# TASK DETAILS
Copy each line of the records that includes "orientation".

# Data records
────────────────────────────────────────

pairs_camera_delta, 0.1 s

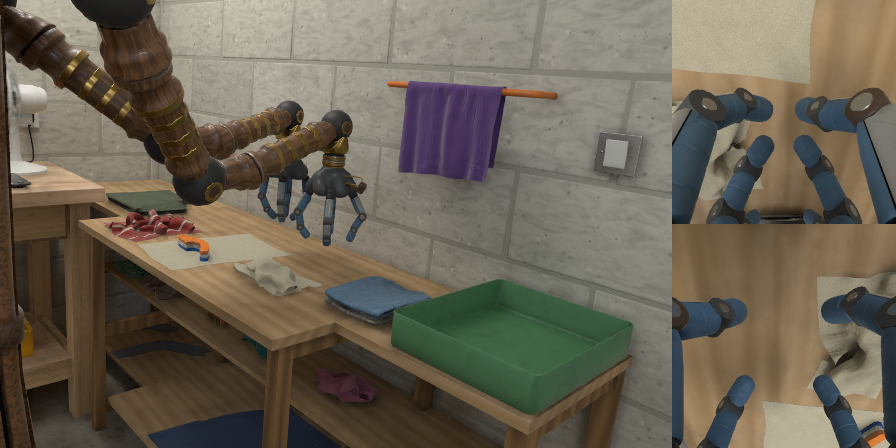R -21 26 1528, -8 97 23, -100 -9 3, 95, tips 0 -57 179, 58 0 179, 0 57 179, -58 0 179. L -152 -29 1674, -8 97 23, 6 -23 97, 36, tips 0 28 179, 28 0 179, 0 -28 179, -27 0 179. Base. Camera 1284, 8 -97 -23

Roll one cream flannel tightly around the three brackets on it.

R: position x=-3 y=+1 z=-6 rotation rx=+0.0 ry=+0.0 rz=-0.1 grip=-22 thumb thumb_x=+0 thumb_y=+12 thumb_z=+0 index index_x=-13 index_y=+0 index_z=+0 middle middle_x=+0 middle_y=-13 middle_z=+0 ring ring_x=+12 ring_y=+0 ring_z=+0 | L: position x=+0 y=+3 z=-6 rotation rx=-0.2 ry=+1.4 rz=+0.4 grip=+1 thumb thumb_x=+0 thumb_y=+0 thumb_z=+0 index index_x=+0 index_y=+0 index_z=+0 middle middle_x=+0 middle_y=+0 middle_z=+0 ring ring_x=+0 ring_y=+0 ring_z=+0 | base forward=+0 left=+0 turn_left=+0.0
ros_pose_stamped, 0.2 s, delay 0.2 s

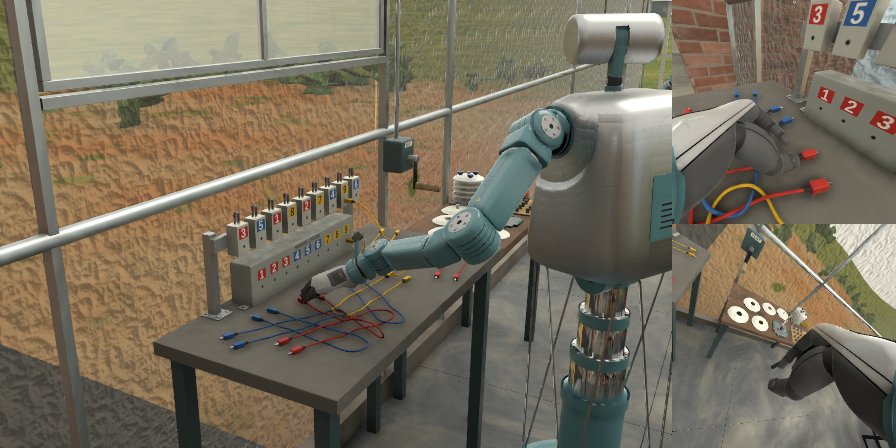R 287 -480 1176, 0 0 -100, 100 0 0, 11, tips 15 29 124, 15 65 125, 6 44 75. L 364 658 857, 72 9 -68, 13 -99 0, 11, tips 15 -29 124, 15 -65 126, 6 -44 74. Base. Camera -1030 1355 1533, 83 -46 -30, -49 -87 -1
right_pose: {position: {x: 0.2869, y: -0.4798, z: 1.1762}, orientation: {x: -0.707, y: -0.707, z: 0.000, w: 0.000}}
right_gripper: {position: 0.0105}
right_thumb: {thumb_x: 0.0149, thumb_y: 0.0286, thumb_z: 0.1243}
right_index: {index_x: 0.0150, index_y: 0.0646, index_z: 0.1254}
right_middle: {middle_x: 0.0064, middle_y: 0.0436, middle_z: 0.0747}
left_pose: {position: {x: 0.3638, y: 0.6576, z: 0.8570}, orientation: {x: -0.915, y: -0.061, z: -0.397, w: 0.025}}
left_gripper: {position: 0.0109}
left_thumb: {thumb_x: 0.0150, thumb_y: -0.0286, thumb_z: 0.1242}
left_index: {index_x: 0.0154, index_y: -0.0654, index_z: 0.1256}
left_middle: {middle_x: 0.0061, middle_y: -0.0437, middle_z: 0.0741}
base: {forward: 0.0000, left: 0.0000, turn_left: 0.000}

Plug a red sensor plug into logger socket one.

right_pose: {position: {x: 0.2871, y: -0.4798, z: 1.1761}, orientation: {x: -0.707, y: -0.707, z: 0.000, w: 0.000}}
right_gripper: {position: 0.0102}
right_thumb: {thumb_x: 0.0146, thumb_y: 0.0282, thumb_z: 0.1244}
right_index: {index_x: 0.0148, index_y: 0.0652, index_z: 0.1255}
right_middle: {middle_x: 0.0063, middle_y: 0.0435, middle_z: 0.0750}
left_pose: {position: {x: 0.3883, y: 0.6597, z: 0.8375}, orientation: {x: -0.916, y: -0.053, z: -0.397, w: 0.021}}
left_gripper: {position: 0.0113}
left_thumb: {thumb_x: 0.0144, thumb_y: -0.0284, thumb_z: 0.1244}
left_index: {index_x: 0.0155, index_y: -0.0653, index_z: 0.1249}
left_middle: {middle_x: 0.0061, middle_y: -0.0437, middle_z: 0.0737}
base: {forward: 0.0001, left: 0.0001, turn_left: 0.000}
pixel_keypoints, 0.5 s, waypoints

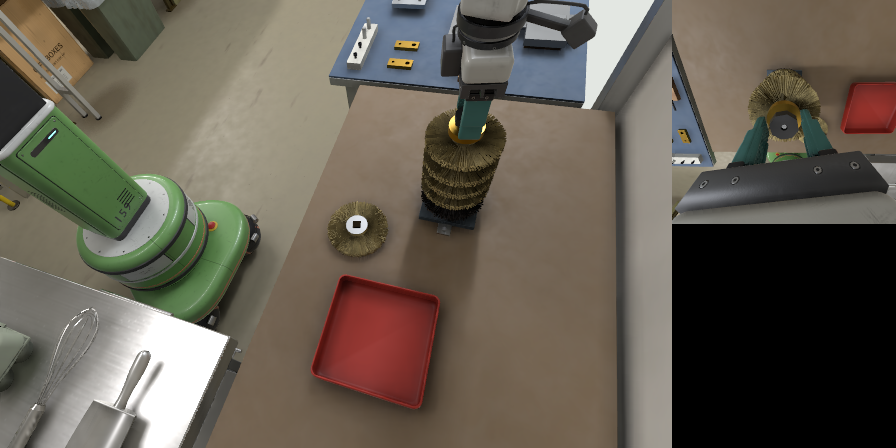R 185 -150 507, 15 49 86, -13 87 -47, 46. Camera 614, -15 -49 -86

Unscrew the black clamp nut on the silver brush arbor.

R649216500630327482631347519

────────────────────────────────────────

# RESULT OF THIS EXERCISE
right_pose: {position: {x: 0.2869, y: -0.4798, z: 1.1762}, orientation: {x: -0.707, y: -0.707, z: 0.000, w: 0.000}}
left_pose: {position: {x: 0.3638, y: 0.6576, z: 0.8570}, orientation: {x: -0.915, y: -0.061, z: -0.397, w: 0.025}}
right_pose: {position: {x: 0.2871, y: -0.4798, z: 1.1761}, orientation: {x: -0.707, y: -0.707, z: 0.000, w: 0.000}}
left_pose: {position: {x: 0.3883, y: 0.6597, z: 0.8375}, orientation: {x: -0.916, y: -0.053, z: -0.397, w: 0.021}}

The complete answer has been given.